Fukushima Fish Feast for Japan Prime Minister Fumio Kishida

Courtesy of the Cabinet Public Affairs Office
Prime Minister Fumio Kishida, second from right, eats a lunch made with ingredients from Fukushima Prefecture with Cabinet members at the Prime Minister’s Office on Wednesday.

Prime Minister Fumio Kishida ate fish caught off Fukushima Prefecture for lunch Wednesday at his office in Tokyo in a bid to show seafood from the region is safe and to boost its consumption.

Alongside sashimi of flounder, sea bass and octopus, Kishida ate rice, vegetables and fruit grown in the prefecture. The meal came at a time when China has banned imports of Japanese seafood in response to diluted treated water from the Fukushima No. 1 nuclear power plant being discharged into the Pacific Ocean. Tokyo Electric Power Company Holdings, Inc. is in the process of decommissioning the plant.
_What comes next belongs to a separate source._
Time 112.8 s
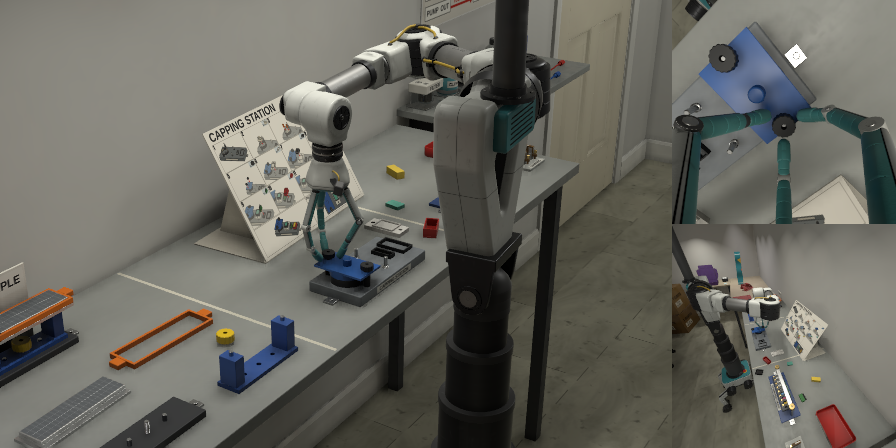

Joining Kishida for the lunch at the Prime Minister’s Office were Cabinet members Shunichi Suzuki, the finance minister; Yasutoshi Nishimura, the trade minister; and Masanobu Ogura, state minister for measures related to the declining birth rate.
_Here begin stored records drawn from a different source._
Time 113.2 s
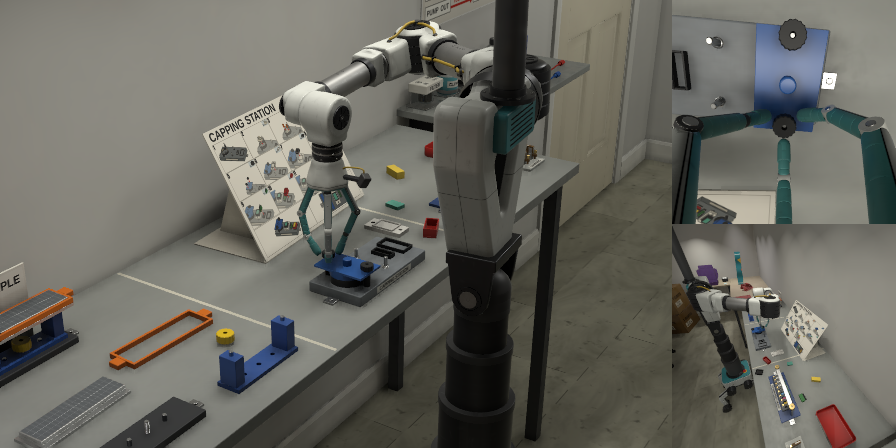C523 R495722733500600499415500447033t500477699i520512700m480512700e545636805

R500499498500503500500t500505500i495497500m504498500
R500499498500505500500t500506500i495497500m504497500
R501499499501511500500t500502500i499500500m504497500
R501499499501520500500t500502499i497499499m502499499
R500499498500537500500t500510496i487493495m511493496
According to Nishimura, Kishida said the sashimi had a “pleasantly chewy texture and the fish had a sweetness to it.”

To further emphasize the safety of marine products from Japan, Kishida visited Toyosu Market in Tokyo on Thursday morning to talk with fishing industry representatives and to again sample fish caught off Fukushima.

Kishida listened to their opinions as he tasted octopus from Fukushima Prefecture.
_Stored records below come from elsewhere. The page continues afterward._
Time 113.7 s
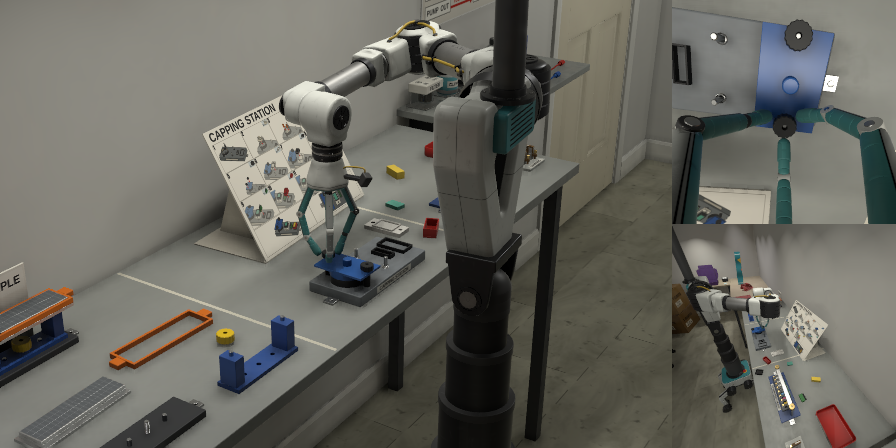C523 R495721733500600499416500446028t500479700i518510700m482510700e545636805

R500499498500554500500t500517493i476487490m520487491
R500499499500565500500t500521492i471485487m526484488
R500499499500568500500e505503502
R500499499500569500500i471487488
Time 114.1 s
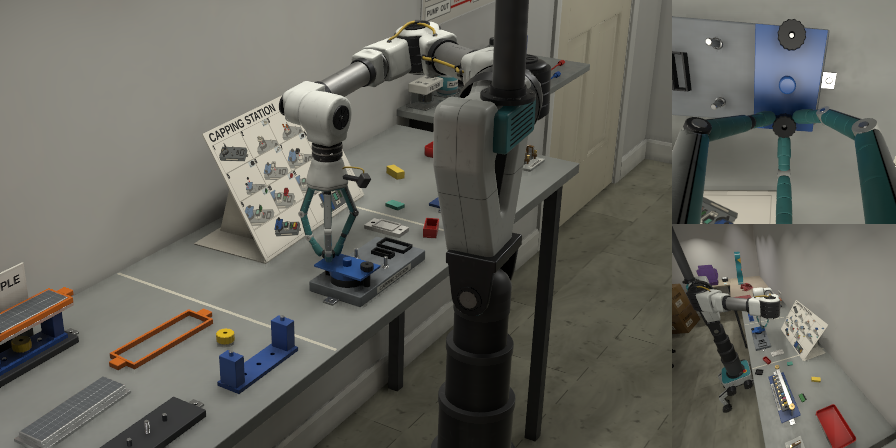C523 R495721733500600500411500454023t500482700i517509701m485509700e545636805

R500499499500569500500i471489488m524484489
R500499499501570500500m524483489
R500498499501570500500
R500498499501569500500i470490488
Back at the Prime Minister’s Office, Kishida said to the press corps: “We’ll take into account the various opinions of the fishery operators and put together a support plan for them. We’ll stand side by side with them.”

The Foreign Ministry is also stepping up efforts to disseminate information on the safety of Japanese seafood. In addition to releasing documents and videos explaining why seafood from Japan is safe to eat on platforms such as X (formerly Twitter), the ministry also is providing Japanese translations of comments from other governments that support Japan’s efforts on handling the treated water issue.

The ministry has also posted with a hashtag on stopping reputational damage, with its first such tagged message viewed about 1.14 million times.

Cabinet Public Affairs Office via AP
In this photo provided by Cabinet Public Affairs Office, Japanese Prime Minister Fumio Kishida eats the seafood from Fukushima prefecture at lunch at the prime minister’s office in Tokyo, Japan, Wednesday, Aug. 30, 2023.